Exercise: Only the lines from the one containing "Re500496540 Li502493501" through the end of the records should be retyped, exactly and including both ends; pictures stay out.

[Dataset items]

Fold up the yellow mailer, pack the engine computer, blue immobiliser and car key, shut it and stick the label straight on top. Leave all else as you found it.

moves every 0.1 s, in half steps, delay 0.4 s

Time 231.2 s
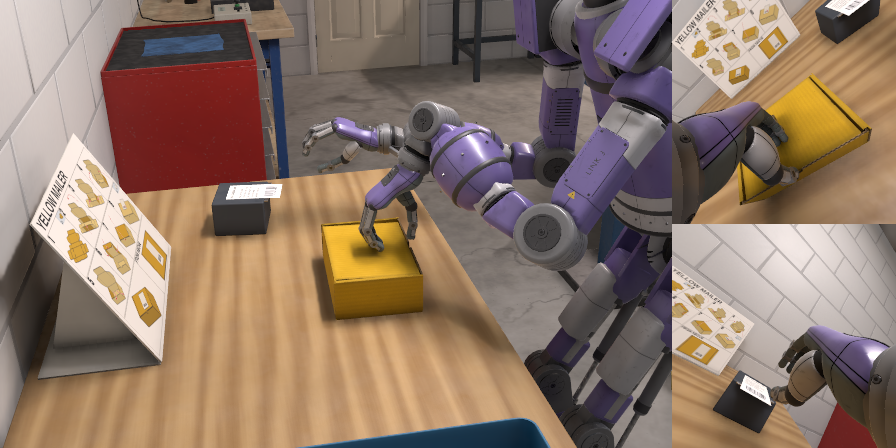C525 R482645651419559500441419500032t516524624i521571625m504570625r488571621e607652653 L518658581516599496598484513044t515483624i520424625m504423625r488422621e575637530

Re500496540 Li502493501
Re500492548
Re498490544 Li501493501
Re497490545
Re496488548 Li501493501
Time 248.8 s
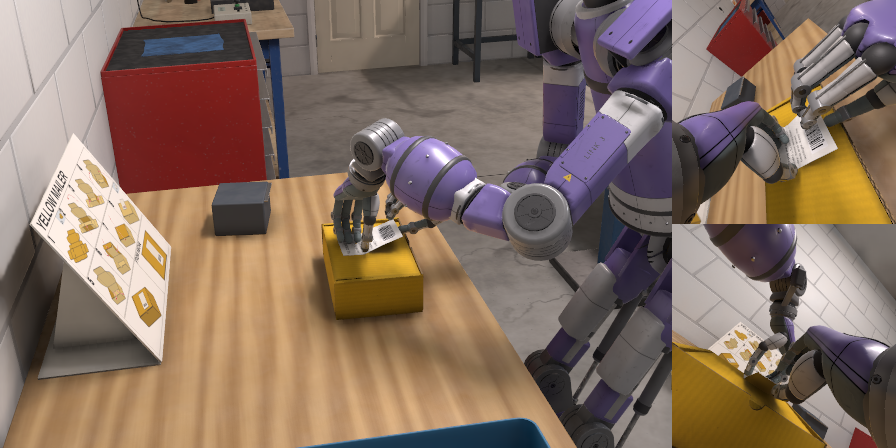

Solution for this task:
Re500496540 Li502493501
Re500492548
Re498490544 Li501493501
Re497490545
Re496488548 Li501493501
Time 248.8 s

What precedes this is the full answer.